State Department spokesman Edgar Vasquez declined to comment on the Rogers remarks Thursday, but said the U.S. relationship with Israel remains extremely strong.

On Monday, Netanyahu said military action against Iran’s nuclear program could be averted if the world set such a clear boundary that it would not permit Iran to cross.

Rogers, a frequent critic of Obama on Iran and other issues, said he thinks Israel will launch its own preemptive attack on Iran soon, when Israeli military capability has the best chance of damaging the Iranian program.

That likelihood could change if the White House can convince Israeli leaders that the United States would really do the job later, Rogers said.

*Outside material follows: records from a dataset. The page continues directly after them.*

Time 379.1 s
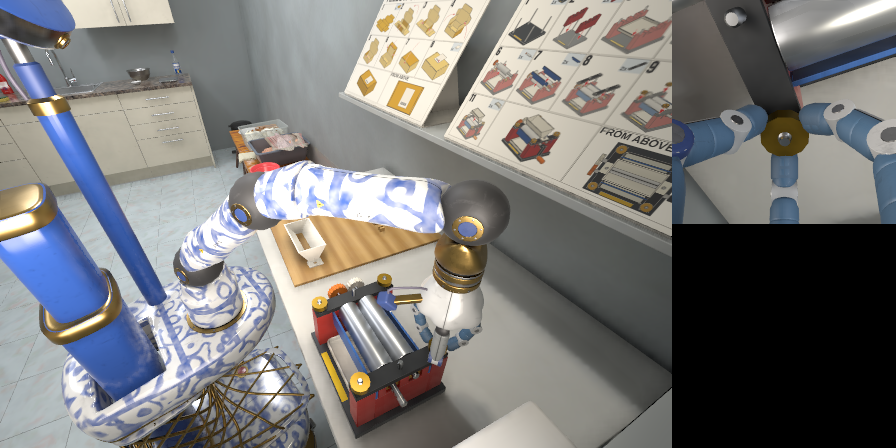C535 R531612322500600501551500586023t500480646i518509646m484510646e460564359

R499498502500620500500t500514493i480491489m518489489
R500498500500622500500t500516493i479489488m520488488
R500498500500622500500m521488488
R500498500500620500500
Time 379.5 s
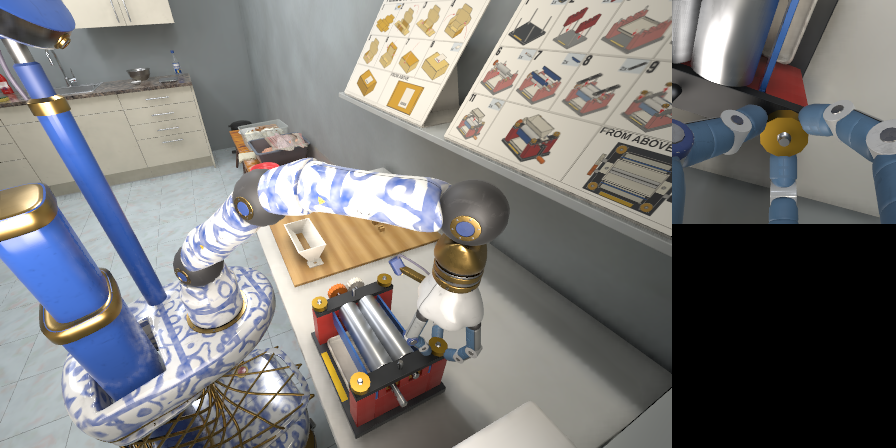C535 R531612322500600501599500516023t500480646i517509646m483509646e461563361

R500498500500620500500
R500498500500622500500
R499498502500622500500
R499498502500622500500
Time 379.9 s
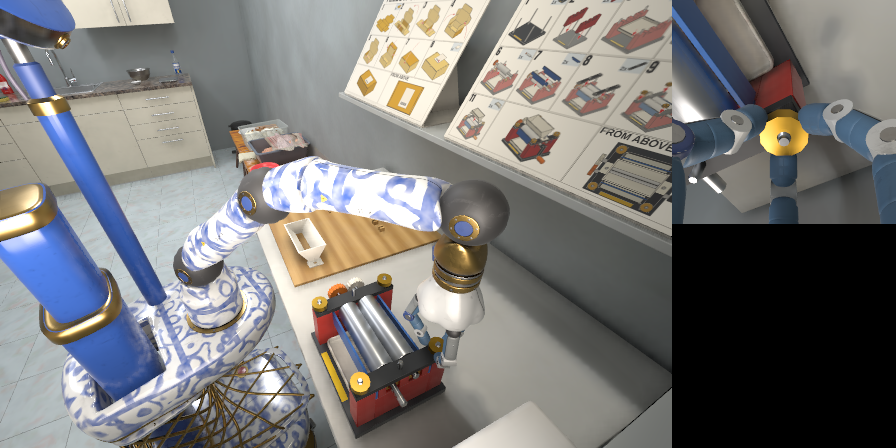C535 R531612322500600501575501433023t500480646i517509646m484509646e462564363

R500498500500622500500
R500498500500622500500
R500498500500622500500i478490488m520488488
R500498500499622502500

“We’ve had sharp exchanges with other heads of state and other things, in intelligence services and other things, but nothing at that level that I’ve seen in all my time where people were clearly that agitated, clearly that worked up about a particular issue, where there was a very sharp exchange.”

Israeli and U.S. leaders have said repeatedly that “all options are on the table” to contain Iran’s nuclear ambitions, including a military strike. Netanyahu told Defense Secretary Leon E. Panetta on Aug. 1 that time “is running out” for a peaceful solution to Iran’s atomic program.